Anti-sialic acids: Acidic glycans mediate RBD’s binding to ABH blood group antigens (particularly A and H), which might explain why people with these blood types are more vulnerable to SARS-CoV-2 infection [101]. The mechanism of hydroxychloroquine, as the first medication suggested for controlling the infection, was to block the binding of spike’s NTD to gangliosides [102]. Overall, although SARS-CoV-2 mainly affects the respiratory system; sialylated glycans can assist this virus in invading multiple other organ systems.

Conclusion

The emergence of SARS-CoV-2 has demonstrated repeatedly that the coronaviruses’ evolutionary history offers a diversity of strategies as well as new and more hazardous varieties. These viruses may adapt to new environments and hosts, as well as being transmitted between species by targeting alternative receptors. They have the ability to proliferate quickly by infecting new host populations through a variety of cellular proteins. Although ACE2 is considered to be the major receptor for SARS-CoV-2; additional variables and cellular components contribute to the virus’s pathogenicity. As human ACE2 mRNAs are distributed differently in various tissues, and have a minimal expression level in the lungs, SARS-CoV-2 is more likely to use alternate receptors to enter cells. According to the findings of this review, the potential for antigenic alterations caused by mutations in the spike protein, which make antibody therapies ineffective in neutralizing the virus, necessitates the identification and analysis of the underlying orientation mechanisms. SARS-CoV-2 binds to a variety of receptors. This knowledge can help us fully comprehend how the infection is spread between the animals, and how it affects human cells and tissues. The different receptor distribution and expression on cells and tissue surfaces, which might operate as central or common receptors, may help explain and predict the heterogeneity of the clinical features observed in SARS-CoV-2 patients.

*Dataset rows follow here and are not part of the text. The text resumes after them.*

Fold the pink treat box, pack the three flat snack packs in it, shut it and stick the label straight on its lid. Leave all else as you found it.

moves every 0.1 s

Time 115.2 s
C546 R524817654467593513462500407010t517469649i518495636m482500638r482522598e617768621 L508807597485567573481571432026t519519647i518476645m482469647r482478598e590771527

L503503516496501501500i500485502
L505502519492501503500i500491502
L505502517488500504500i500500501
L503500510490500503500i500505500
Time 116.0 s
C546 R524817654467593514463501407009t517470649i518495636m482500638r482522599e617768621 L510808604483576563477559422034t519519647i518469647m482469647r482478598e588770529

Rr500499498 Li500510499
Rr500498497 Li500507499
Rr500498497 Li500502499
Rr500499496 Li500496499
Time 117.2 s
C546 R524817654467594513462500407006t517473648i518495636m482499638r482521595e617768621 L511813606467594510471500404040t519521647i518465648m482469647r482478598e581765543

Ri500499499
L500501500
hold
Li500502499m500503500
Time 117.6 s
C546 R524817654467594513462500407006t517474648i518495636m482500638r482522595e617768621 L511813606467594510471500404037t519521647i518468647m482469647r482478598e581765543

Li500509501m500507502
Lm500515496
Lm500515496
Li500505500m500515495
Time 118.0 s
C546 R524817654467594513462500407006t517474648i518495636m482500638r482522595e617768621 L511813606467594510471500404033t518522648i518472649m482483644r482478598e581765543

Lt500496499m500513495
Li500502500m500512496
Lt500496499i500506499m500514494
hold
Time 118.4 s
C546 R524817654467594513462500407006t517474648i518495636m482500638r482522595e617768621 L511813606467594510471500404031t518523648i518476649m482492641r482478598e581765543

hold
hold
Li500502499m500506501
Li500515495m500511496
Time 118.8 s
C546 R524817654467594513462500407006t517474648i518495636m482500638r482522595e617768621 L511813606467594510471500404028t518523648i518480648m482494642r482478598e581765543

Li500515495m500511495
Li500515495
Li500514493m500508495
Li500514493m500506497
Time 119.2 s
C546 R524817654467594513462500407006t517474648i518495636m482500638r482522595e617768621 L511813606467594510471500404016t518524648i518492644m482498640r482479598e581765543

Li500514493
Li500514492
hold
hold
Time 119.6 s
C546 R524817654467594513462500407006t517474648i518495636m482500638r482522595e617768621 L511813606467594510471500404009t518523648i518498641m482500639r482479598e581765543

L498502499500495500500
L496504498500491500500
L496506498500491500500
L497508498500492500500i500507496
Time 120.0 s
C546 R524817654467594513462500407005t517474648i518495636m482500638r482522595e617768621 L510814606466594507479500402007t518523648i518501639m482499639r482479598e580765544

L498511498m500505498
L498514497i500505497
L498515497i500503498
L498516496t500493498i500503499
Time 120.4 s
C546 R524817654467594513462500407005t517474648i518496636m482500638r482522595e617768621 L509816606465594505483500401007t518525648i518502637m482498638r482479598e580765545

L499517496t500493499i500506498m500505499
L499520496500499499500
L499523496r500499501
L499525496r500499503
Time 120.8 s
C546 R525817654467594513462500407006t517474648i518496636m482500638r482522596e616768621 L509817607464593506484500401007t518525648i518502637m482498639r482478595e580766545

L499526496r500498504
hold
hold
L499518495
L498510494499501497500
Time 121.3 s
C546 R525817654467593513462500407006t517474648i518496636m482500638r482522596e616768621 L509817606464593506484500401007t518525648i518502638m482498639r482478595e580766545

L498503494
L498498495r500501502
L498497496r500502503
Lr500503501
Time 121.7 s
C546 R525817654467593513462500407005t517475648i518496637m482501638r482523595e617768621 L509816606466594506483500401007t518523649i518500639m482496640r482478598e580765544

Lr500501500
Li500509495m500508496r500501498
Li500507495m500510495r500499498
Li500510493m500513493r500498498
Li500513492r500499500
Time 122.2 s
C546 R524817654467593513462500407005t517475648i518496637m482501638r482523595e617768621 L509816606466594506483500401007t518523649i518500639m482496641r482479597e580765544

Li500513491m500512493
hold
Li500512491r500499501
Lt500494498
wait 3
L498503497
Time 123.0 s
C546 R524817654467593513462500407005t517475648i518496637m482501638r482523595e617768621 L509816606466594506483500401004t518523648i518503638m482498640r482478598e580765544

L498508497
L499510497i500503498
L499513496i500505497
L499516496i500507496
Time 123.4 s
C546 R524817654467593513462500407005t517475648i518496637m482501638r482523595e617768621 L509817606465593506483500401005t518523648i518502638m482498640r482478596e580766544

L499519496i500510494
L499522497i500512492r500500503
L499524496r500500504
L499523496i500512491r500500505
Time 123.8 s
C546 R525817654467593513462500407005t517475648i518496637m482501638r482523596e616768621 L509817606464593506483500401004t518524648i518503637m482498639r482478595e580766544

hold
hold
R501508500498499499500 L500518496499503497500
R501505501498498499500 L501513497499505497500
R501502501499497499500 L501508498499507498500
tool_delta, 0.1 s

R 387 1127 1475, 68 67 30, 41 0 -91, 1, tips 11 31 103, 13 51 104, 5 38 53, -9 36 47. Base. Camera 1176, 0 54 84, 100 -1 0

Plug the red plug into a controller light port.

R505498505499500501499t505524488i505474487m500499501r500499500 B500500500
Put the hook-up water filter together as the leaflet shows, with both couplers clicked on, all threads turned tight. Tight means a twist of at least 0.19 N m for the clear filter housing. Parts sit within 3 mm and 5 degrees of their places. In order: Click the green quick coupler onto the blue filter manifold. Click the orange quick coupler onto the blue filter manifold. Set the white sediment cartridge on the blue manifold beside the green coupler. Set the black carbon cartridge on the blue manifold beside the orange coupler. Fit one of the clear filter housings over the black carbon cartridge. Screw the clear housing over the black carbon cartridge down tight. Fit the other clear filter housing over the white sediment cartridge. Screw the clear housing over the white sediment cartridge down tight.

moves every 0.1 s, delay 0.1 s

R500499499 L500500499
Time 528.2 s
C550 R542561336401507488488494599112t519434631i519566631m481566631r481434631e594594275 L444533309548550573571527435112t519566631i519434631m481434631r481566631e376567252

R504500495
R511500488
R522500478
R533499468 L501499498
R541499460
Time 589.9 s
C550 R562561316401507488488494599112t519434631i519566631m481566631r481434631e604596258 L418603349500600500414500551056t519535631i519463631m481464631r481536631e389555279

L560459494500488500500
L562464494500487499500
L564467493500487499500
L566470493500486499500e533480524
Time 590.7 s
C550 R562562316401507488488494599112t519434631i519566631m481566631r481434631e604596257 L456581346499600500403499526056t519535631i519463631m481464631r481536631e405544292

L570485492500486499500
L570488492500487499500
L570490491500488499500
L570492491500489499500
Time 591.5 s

Correspondingly, therapeutic approaches can be developed by targeting cellular components such as glycans or polysaccharides that facilitate the early interactions between the viruses and host cells. As a result, a full understanding of SARS-CoV-2’s entrance, pathogenesis, and transmission is critical in determining the disease’s prognosis, therapy, and its potential preventive measures.